Ultrafast cooling conditions can be achieved with doping of the surface layer of metals and alloys by applying a coating containing zirconium and by subsequent treatment with high-energy particle flows that ensure melting of the coating–substrate surface layer and liquid-phase mixing of the melt components. The use of compression plasma flows (CPFs) for these purposes in earlier studies on the doping of various metals and semiconductors has shown its prospects [16–18]. Impact of plasma pulses leads to melting of the surface layer, mixing of the coating–substrate system, and subsequent crystallization under ultrafast cooling conditions (~10⁵–10⁷ K/s).

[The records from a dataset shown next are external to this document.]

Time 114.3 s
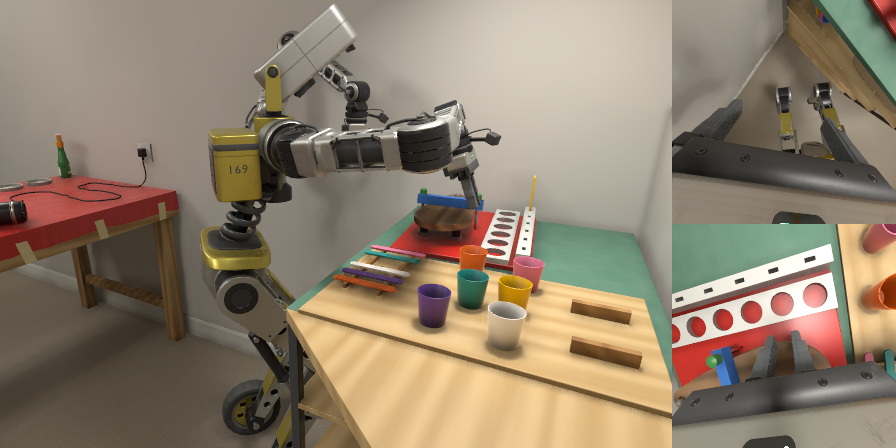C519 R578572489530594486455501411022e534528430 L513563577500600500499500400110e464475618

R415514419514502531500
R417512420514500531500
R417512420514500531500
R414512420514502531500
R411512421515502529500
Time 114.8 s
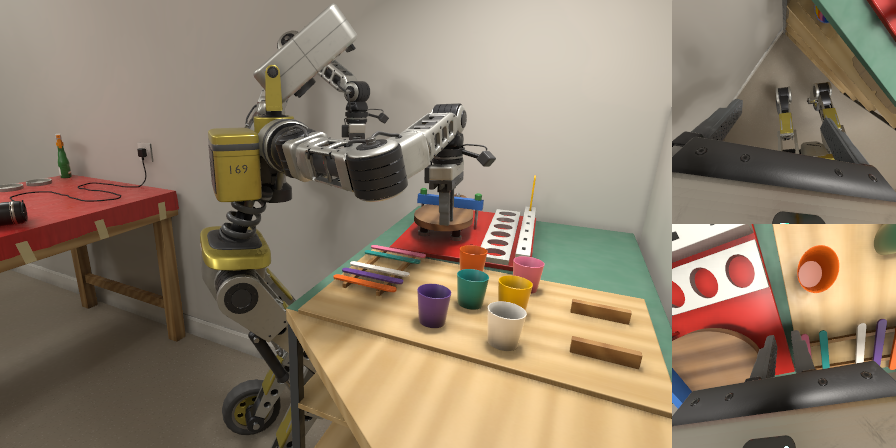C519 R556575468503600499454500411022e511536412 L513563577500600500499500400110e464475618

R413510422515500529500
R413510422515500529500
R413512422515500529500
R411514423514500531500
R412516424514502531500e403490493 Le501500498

The aim of the study is to investigate the structural and phase state of the near-surface composite layer formed by doping of aluminum and alloys of the Al– Si system with zirconium atoms under the influence of compression plasma flows, as well as the thermal stability of the synthesized zirconium trialuminides and the microhardness of the near-surface doped layer before and after annealing at 550°C.

EXPERIMENTAL

The objects of study were pure aluminum, silumin Al-Si (12.6 at % Si, 0.1 at % Fe), and Al-Si-Cu-Mg alloy containing (in at %) 12.6 Si, 0.5 Cu, 2.7 Mg, 0.3 Ni, 0.3 Fe, and 0.2 Mn. The samples were made in the form of cylinders with a diameter of 15 mm and a height of 5 mm.

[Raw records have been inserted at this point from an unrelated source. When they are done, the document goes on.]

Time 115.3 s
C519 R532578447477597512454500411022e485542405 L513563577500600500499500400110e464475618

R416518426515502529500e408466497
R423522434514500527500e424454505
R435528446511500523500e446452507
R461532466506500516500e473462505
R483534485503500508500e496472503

A zirconium coating with a thickness of ~2.5 μm was applied to the samples using vacuum-arc deposition. Deposition of coating was carried out on a VU-2MBS setup. After that, the samples were exposed to compression plasma flows (CPFs) generated by a magneto-plasma compressor of compact geometry [16]. The treatment was carried out with three plasma pulses generated in a residual nitrogen atmosphere. The distances between the cathode and the sample during treatment with plasma pulses were 16 cm and 10 cm, which, according to calorimetric measurements, corresponded to absorbed energy densities Q = 15 J/cm² and Q = 35 J/cm² per pulse. Then the irradiated samples were annealed at a temperature of 550°C in air for up to 15 h.

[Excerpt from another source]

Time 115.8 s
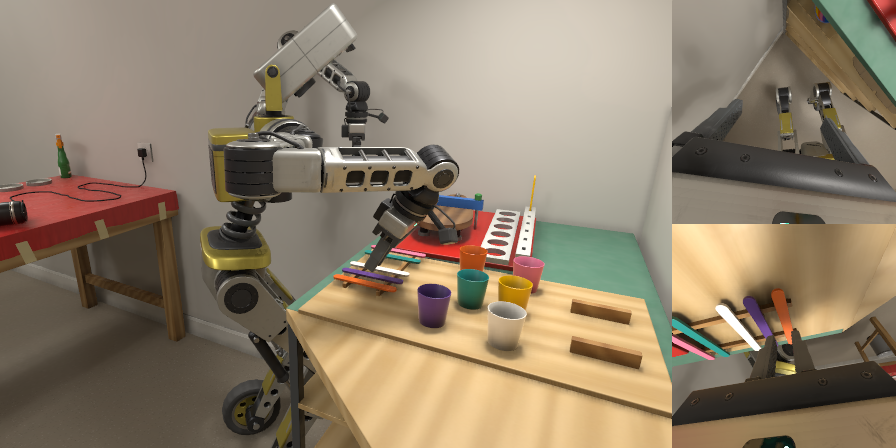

The phase composition of the samples was studied using X-ray diffraction analysis (XRD) on a Rigaku Ultima IV diffractometer using monochromatic copper radiation CuK_α1 (λ = 0.154178 nm). The microstructure of the samples was studied by scanning electron microscopy (SEM) using a Carl Zeiss LEO1455VP scanning electron microscope. Microhardness measurements of surface layers were carried out using a Wilson Instruments MVD 402 microhardness tester according to the Vickers method. The load applied to the indenter was 25 g.

RESULTS AND DISCUSSION

The main phases in the X-ray analyzed layers of the studied alloys with zirconium coatings are Al and Zr in pure aluminum Al, Si, and Zr in Al-Si and Al-Si-Cu-Mg silumins (Fig. 1). In addition to the main phases, the composition of the Al-Si-Cu-Mg alloy also includes compounds Al₇Cu₄Ni, Mg₂Si, Al₈Si₆Mg₃Fe, and Al₅FeSi.

Fig. 1.

X-ray diffraction pattern of Al-Si-Cu-Mg silumin samples (a) before and (b) after deposition of Zr coating.

Since under the influence of plasma pulses with an absorbed energy density of 15 J/cm² melting of the surface layer and liquid-phase mixing of the coating and substrate elements occur followed by crystallization under ultra-fast cooling conditions, then, as a result, the Al₃Zr phase with a cubic crystal lattice L1₂ (Fig. 2) and a lattice parameter a = 0.4071± 0.0006 nm is formed in the Zr–Al samples. An increase in the absorbed energy density to a value of 35 J/cm² leads to a decrease in the intensity of diffraction lines related to the Al₃Zr–L1₂ phase, which is most likely due to a decrease in the zirconium concentration in the surface layer.

Fig. 2.

Diffraction pattern of samples of alloys Al, Al-Si and Al-Si-Cu-Mg with zirconium coating treated with compression plasma flows at an absorbed energy density of (a) Q = 15 J/cm² and (b) Q = 35 J/cm².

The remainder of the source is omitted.